Jason Strimpel Python for Quant Finance course banner

What the Python for Quant Finance Course Includes

This is a structured, code-first program. You get around 20 hours of instruction across 13 modules, more than 40 Jupyter Notebook templates loaded with real quant code and market data, recorded live session walkthroughs with Q&A, and the written curriculum to follow along. The emphasis throughout Python for Quant Finance is on working code you can run, adapt, and drop into your own research, not slides you forget a week later. It pairs well with broader algorithmic trading strategies once you have the foundations down.

Inside Python for Quant Finance: The Four Pillars

The curriculum is organized around four practical areas. The foundation covers Python syntax, data structures, and getting your environment set up the right way. Data analysis moves into Pandas and NumPy for importing, cleaning, and exploring financial datasets so your inputs are trustworthy. The quant finance core then tackles time series analysis, risk and return, portfolio optimization, and backtesting, the math that turns an idea into something measurable. Finally, the algorithmic trading section walks through building, testing, and deploying automated strategies end to end. Together these make Python for Quant Finance a complete path rather than a scattered set of tutorials, and they connect naturally to backtesting trading strategies.

Who Should Take Python for Quant Finance

This course suits a specific kind of learner:

  • Discretionary traders who want to systematize and backtest their ideas in code
  • Analysts and finance professionals adding programmatic research to their toolkit
  • Developers moving into quant finance who need the domain side, not just the syntax
  • Self-taught coders who can write basic Python but stall when it meets real market data

Some prior Python exposure helps, but the early modules rebuild the foundation so motivated beginners can keep up. If you are weighing it against a pure data analysis course, the difference is the finance-specific focus.

About Jason Strimpel

Jason Strimpel is the creator of Python for Quant Finance and the founder of PyQuant News, a well-known hub for Python quant resources. He has a verifiable public presence and an active community of finance professionals around the PQN Pro program. That track record matters here. Unlike anonymous course brands, the methodology comes from a named instructor who publishes openly in the space. For readers wanting the institutional side, an order flow trading course complements the systematic approach. You can explore the broader field through this neutral overview of quantitative analysis.

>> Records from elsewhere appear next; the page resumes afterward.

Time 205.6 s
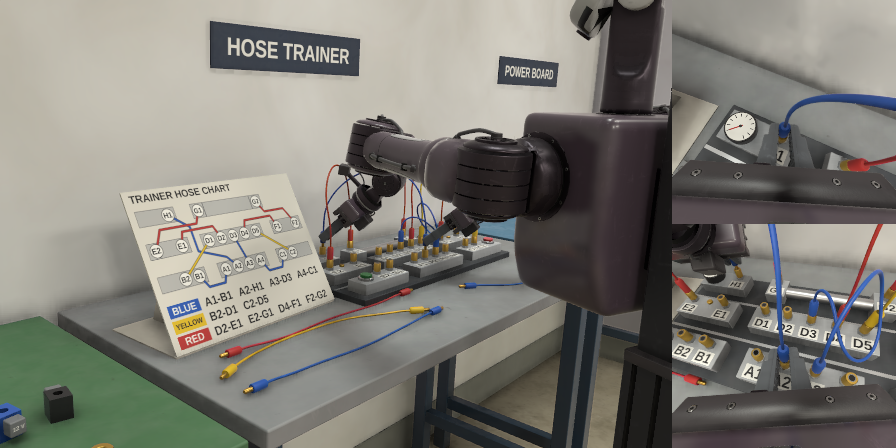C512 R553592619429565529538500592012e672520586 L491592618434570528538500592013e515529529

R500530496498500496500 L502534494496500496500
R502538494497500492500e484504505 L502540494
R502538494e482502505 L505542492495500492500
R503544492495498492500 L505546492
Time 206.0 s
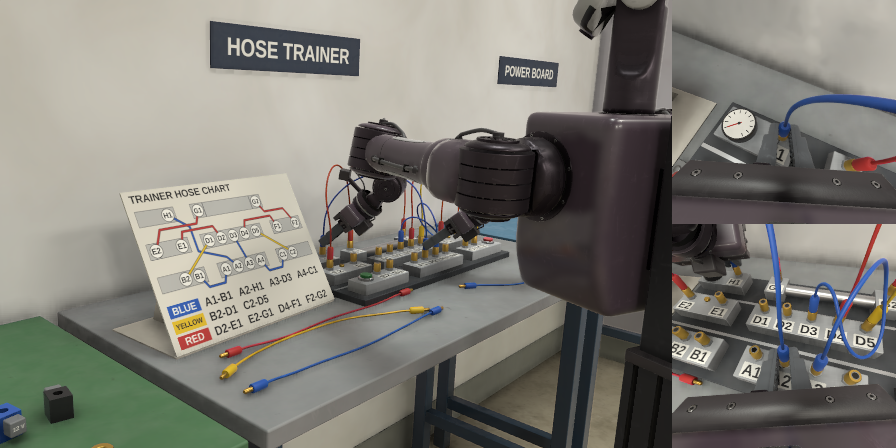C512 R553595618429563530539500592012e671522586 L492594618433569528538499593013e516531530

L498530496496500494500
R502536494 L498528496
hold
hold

How It Compares to Free Python Tutorials

Plenty of free Python content exists, but it rarely connects the language to a coherent quant-finance workflow. Free tutorials teach syntax in isolation; generic data-science courses skip the market context; and YouTube playlists leave you stitching fragments together. The value of Python for Quant Finance is the sequenced path from fundamentals to deployed strategy, with reusable templates that save weeks of setup. For traders who also want chart skills, a technical analysis course sits alongside it well.

Common Questions Answered

What is Python for Quant Finance? It is Jason Strimpel’s 13-module course that teaches Python from fundamentals through data analysis, quantitative finance, and algorithmic trading, with 40+ reusable code templates.

Who is Python for Quant Finance for? Traders, analysts, and developers who want to build and backtest strategies in code. Some basic Python helps, but the early modules cover the foundations.

Is Python for Quant Finance worth it? For anyone serious about systematic trading, the combination of structured curriculum, 40+ working templates, and live session walkthroughs is a strong, practical package that saves significant self-study time.

Is Python for Quant Finance legit? Yes. It is created by Jason Strimpel, founder of PyQuant News, a named instructor with a public profile and an established community, not an anonymous brand.

How long does it take to complete? About 20 hours of core instruction across 13 modules, though working through the templates and building your own strategies extends that as far as you take it.

Do I need prior coding experience? Basic Python familiarity helps, but the course rebuilds fundamentals early, so a motivated beginner who commits the time can follow along.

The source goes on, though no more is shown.